AAapi-tahito

« BARCELONE »

 Une nouvelle fois de trop, la violence a frappé… La double attaque terroriste qui a touché l’Espagne, jeudi dernier, a fait 15 morts et 126 blessés. Parmi les victimes, Julian, un petit garçon de 7 ans. Cette violence meurtrière, hélas, ne se limite pas à Barcelone. Dans certains pays du monde, des innocents paient de leur vie le prix de conflits qui semblent ne jamais finir et réclament chaque jour leur lot de victimes. Dans d’autres pays, la violence aveugle frappe dans les rues et sur les trottoirs des hommes, des femmes, des enfants qui ne demandaient qu’à vivre en paix. Cette présence de la violence qui frappe là où on ne l’attend pas aurait légitimement de quoi nous faire peur et pourrait même susciter en nous un désir de vengeance, nous entraînant du coup dans une spirale infernale. Disons-le clairement, la violence doit être dénoncée sous toutes ses formes, car elle est une force de la nuit, elle est aveugle et elle rend aveugle. La violence est aveugle parce qu’elle veut tout dominer par la force. Le violent refuse à l’autre d’exister différent, et pour cela, n’hésite pas à utiliser la force pour le soumettre ou le faire disparaître. Le violent ne se sent exister que dans le plaisir de fréquenter et de donner la mort. Dans le meurtre, la violence nie le principe selon lequel tout vivant a droit à la vie du seul fait qu’elle lui est donnée. Cette présence de la violence dans le monde ne date pas d’aujourd’hui. Dès les premiers chapitres du livre de la Genèse, la Bible nous rapporte le meurtre d’Abel par son frère Caïn. A croire que la violence s’est installée à demeure dès le départ dans le cœur de l’Homme, dans sa propre communauté et entre sa communauté et les autres. C’est bien pourquoi pour nous mettre en garde, le commandement de Dieu nous dit : « Tu ne tueras pas ! ». Bien plus tard, le Christ Jésus, entré dans l’Histoire des hommes, une histoire violente, sera lui-même confronté à la violence. Il en mourra ! Le groupe même des apôtres n’est pas à l’abri de cette violence : lorsque Jacques et Jean demandent à faire tomber le feu du ciel sur le village samaritain qui a refusé de les accueillir, lorsque les apôtres se disputent pour avoir les premières places dans le royaume, lorsque Pierre dégaine son épée à Gethsémani alors que Jésus vient d’être arrêté  Pourtant, le Christ Jésus témoigne tout au long de sa vie qu’il ne saurait se satisfaire de cette situation qui semble devoir durer à jamais.

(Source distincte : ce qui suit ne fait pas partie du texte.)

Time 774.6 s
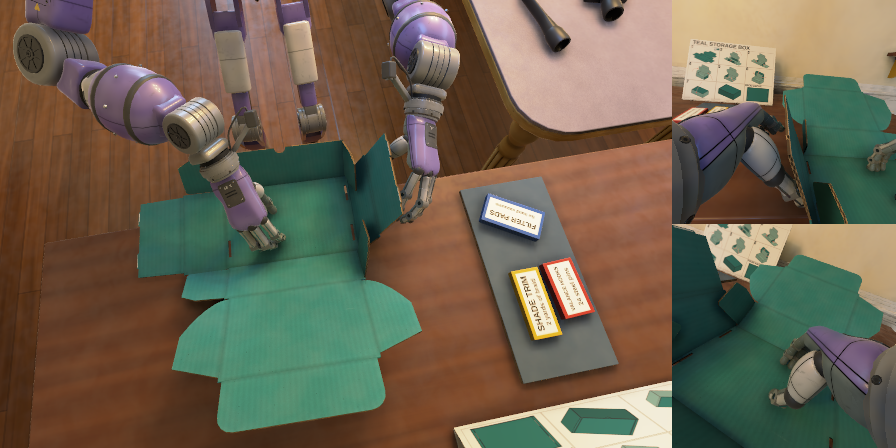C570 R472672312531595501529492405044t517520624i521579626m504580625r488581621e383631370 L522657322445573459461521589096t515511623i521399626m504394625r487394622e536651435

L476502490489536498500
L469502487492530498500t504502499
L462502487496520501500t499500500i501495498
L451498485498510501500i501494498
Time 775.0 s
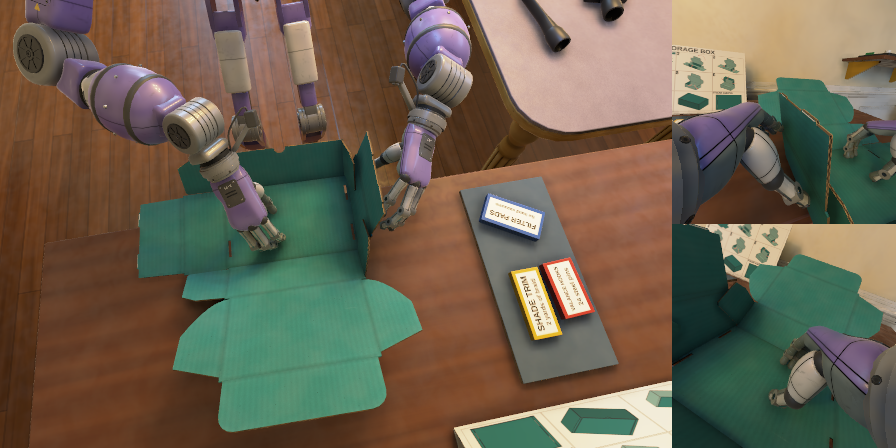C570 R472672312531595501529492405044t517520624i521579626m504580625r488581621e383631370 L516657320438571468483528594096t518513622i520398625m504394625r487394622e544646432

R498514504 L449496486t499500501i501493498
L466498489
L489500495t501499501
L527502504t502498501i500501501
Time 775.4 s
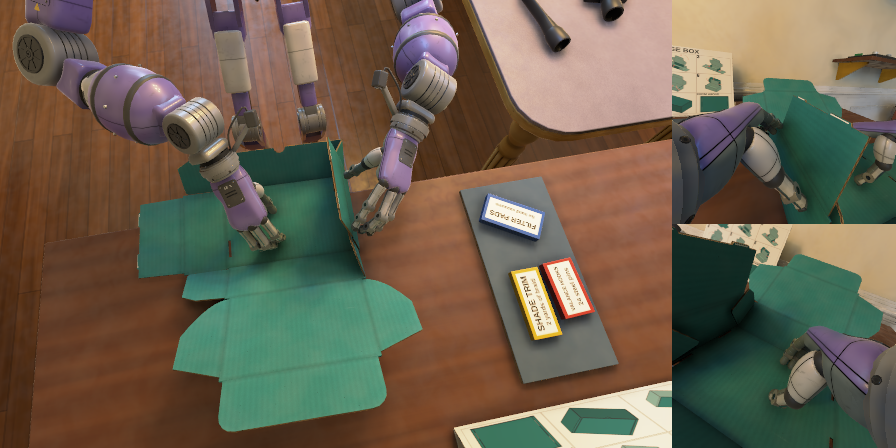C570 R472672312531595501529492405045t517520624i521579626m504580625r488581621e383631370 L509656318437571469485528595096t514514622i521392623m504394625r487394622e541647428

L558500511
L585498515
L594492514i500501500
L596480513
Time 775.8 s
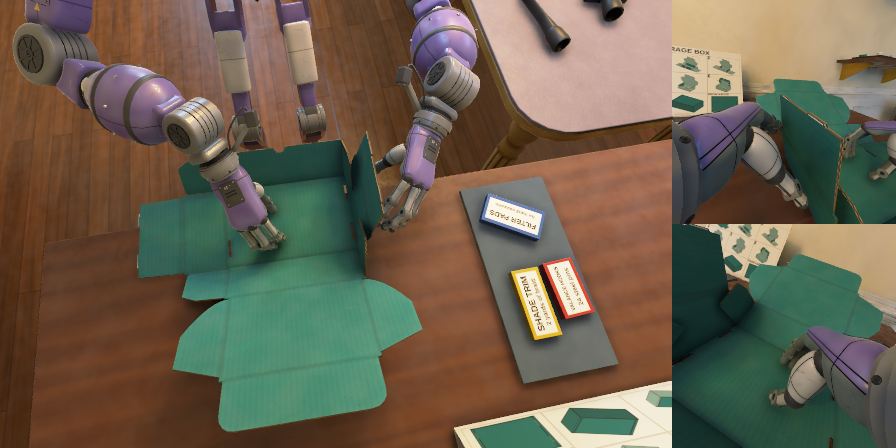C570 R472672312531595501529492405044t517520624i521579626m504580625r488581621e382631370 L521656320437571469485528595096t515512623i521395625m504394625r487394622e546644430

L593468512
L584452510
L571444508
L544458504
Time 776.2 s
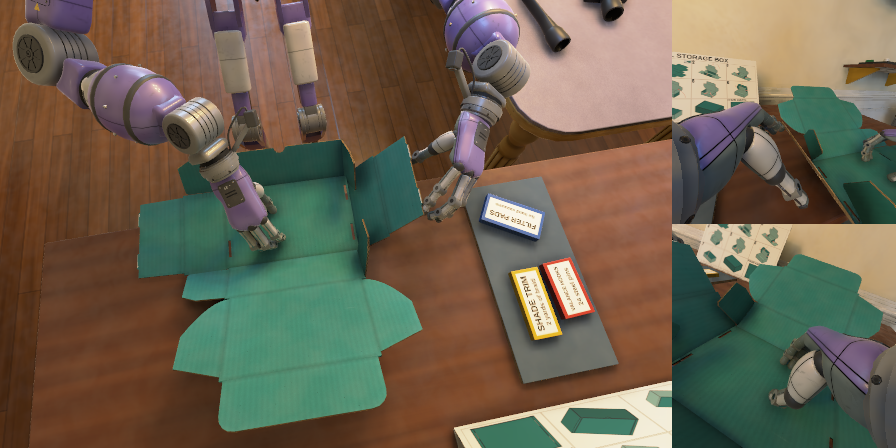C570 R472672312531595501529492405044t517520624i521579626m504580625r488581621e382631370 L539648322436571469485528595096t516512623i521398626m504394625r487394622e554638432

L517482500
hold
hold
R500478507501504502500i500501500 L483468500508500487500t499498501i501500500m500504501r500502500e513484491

Dans l’évangile, Jésus dénonce la loi du Talion : « œil pour œil, dent pour dent ». Il s’agit pour lui d’attirer l’attention sur le fait que chercher à rendre le mal pour le mal sous couvert de la loi ne résout rien. Le choix qu’il nous propose est entre plus de violence ou plus de pardon, plus de mort ou plus de vie.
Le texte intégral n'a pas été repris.